Garda inquiries into Redouane’s time in Ireland currently centre around suspected immigration offences.

Two people believed to have documents linked to the killer have been arrested.

One Garda source said there is no knowledge of Redouane being involved with other international terror suspects who have been under surveillance in Ireland, and that he lived an apparently normal life during his time in Dublin.

But the source added that investigators were "still shaking the tree".

Ms O’Sullivan defended Ireland’s security response to the international terror threat, saying there had been a number of arrests and deportations in recent times.

A number of individuals are also being "monitored very, very closely" and some of them are before the courts.

The Garda chief said her force was working with UK counterparts within an hour of the London Bridge attacks at the weekend.

She also pointed to a beefing-up of armed police in Ireland, with numbers in the armed support unit to increase by a third by the end of this month.

"There will be more visible, overt armed patrols," she said.

"People shouldn’t be afraid of that. That is actually to make sure the public are safe."

Ms O’Sullivan said counter-terrorism investigations around the country "make sure we know exactly what is happening in communities".

Irish detectives are attempting to trace whether another of the London Bridge attackers, Khuram Shazad Butt, had spent any time in Dublin.

It is understood some members of the Muslim community in Dublin have been contacted.

Shaykh Dr Umar Al-Qadri, imam of the Islamic Centre of Ireland, said he thought he recognised the killer’s face after seeing police pictures but later said he had no idea why he thinks the face is familiar.

Reporting by Press Association

Update 3pm: The Garda Commissioner has indicated the armed support unit will be given an addition 20 officers in the next 10 days.

Noirin O’Sullivan said the moves were part of a two pronged approach to ensure response times were up to speed around the country.

Responding to recent concerns expressed by the ASGI, the Commissioner reassured people that Gardai would be equipped to deal with any attack.

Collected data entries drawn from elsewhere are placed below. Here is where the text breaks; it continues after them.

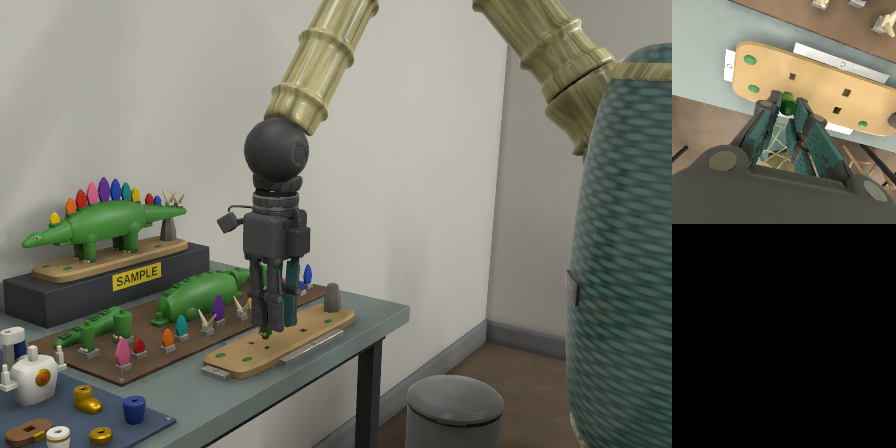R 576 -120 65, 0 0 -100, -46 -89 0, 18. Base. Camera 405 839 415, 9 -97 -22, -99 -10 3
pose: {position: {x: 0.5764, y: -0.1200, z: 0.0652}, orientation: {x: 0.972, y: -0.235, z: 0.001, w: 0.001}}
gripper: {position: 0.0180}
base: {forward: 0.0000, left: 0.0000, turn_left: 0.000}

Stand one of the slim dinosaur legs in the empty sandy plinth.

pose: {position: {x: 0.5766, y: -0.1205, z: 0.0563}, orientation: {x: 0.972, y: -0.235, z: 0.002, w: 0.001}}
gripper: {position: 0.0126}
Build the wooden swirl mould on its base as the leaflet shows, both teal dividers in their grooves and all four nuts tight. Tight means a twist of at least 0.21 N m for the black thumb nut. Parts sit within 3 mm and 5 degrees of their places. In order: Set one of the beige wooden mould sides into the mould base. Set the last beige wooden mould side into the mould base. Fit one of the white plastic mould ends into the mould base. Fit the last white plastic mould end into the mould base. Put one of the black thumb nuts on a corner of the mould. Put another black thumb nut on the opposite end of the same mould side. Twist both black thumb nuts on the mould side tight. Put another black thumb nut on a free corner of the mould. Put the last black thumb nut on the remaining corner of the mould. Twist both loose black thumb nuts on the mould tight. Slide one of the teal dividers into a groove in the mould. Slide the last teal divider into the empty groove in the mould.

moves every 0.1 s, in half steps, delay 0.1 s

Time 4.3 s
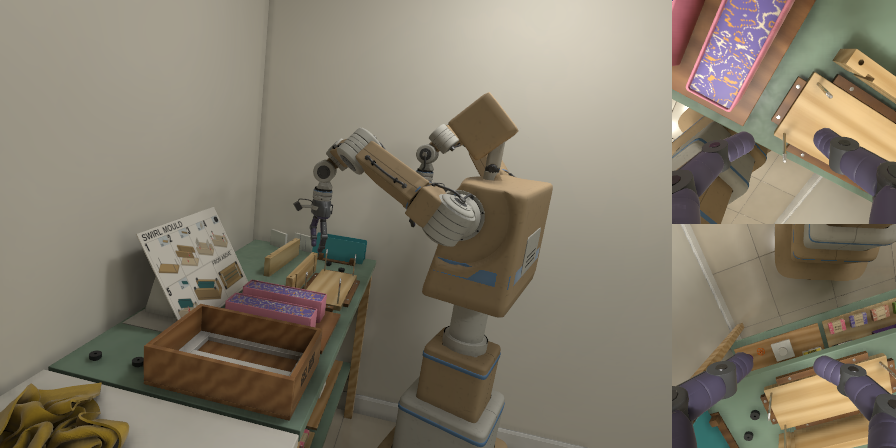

"We will have an additional 20 people in place by June 22.

"On top of that ... we have an competition underway to increase our armed support units across the regions to ensure there is a 24-7 response capability."

The Commissioner made her comments as Gardaí are continuing to question a man in connection with the London Bridge terror attack.

The man in his 30’s is being held under armed guard in Wexford after documentation linked him to one of the attackers Rachid Redouane.

Meanwhile, senior Gardai say they’re confident that they’d be able to respond to a terrorist attack in Dublin city centre within 8 minutes.

They’ve been meeting with police chiefs from around the world to discuss policing tactics and co-operation.

John Twomey, Assistant Commissioner of Operations says Gardai met within 2 hours of the London attack.

"We are happy that our response (to an incident) whould be of a similar time to that seen in the UK"

Update 12.49pm: Front line policing staff require specialised counter terrorism training acording to the President of the Association of Gardai Sergeants and Inspectors (AGSI).

Antoinette Cunningham said the current lack of training was a major failing and she isn’t sure what the capabilities of the force would be, to deal with a major attack.

She told Today with Sean O’Rourke there needed to be an integrated approach to training.

She added that she was concerned at the current low number of Gardai and said the numbers in community policing have been ’decimated’ which is very concerning.

However she said there has been huge success with the Garda inter-cultural office and Gardai are reaching out to many different nationalities and communities.